Jack Cole is considered to be one of the unsung legends of Hollywood. He brought theatrical jazz dance into the spotlight and helped many leading ladies achieve their stardom. They were always grateful to him, but eventually, left him to reach higher heights. Jack feels used and poisoned by Hollywood.

English plays a suitable Cole, who monologues nearly the entire production. However, the character is very ‘one-note’ throughout. The dialogue, which is insightful, doesn’t pop as much as it should in English’s performance and with Stanley’s overly theatrical entrances, our duo find themselves on different ends of the performance scale – not really complimenting each other but rather changing and taking hold of the show’s narrative briskly when it’s their turn.

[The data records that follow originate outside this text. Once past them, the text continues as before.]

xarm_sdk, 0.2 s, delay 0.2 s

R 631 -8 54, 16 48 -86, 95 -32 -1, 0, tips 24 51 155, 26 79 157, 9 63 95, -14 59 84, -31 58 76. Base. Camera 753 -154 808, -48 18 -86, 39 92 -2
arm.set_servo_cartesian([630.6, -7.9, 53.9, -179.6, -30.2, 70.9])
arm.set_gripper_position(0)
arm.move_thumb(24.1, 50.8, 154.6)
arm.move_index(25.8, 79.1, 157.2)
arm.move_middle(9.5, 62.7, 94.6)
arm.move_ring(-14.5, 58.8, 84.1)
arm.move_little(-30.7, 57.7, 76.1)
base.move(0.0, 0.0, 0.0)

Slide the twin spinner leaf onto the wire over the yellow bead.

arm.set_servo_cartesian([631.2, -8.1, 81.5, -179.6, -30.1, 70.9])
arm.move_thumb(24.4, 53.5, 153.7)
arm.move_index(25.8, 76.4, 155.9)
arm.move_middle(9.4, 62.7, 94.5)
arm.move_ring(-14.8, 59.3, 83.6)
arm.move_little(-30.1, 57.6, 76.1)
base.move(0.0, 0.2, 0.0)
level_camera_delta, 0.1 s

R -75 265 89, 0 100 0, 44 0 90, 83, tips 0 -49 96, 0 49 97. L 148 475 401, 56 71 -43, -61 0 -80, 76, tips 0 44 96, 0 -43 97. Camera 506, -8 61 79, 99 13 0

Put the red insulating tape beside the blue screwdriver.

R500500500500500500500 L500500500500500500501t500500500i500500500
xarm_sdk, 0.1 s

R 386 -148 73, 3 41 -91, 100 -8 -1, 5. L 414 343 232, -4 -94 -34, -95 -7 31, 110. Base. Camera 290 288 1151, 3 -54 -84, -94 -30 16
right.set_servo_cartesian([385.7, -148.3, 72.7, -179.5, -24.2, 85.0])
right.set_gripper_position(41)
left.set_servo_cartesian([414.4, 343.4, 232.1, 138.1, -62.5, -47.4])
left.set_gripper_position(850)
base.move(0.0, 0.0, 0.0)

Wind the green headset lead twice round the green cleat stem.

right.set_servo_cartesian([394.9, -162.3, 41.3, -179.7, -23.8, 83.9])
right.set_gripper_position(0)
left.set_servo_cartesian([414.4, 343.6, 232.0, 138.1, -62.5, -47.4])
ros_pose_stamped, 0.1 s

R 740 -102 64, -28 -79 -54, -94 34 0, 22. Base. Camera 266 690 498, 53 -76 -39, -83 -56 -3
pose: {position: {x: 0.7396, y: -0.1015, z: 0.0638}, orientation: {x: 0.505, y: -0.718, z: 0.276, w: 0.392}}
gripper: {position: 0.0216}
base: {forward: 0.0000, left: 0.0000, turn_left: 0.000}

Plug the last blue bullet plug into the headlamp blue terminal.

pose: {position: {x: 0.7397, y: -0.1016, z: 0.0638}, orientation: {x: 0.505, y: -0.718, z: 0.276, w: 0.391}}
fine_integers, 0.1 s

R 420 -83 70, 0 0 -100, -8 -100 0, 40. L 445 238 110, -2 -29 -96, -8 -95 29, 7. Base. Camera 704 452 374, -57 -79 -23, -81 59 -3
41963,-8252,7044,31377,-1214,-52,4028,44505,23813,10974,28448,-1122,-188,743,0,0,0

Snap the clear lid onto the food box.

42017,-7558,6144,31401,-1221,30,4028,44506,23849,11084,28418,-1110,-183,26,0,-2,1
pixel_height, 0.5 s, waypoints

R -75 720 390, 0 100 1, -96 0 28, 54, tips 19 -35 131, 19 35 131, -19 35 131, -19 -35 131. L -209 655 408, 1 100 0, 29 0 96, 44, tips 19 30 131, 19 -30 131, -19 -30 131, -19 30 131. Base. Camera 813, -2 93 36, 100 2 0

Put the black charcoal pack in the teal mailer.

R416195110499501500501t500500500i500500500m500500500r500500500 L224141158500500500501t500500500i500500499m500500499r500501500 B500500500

Stanley is entertaining but her multiple entrances and characters soon blend into one as the show goes on. Fantastic wigs, outfits and Hollywood charisma can only go so far before you realise all these leading ladies were very similar. Stanley’s charm still sells it and you look forward to her gracing the stage in another different attire to add some life into the room.

Rachel Stanley

The show is in two acts and runs for 90-minutes, including an interval. I believe it would look a lot stronger as a more refined 60-to-70 minute one-act piece. The direction is polished and the set is picturesque.

The potential of the show being a proper insight into Cole’s life is certainly there but at the moment, the production doesn’t say much nor does it go anywhere new. For what is meant to be an insight into Hollywood politics and the topics it addresses, it’s certainly not deep enough.



‘Goodbye Norma Jeane’ runs at the Above The Stag Theatre, Vauxhall until April 7.

Tickets can be bought HERE.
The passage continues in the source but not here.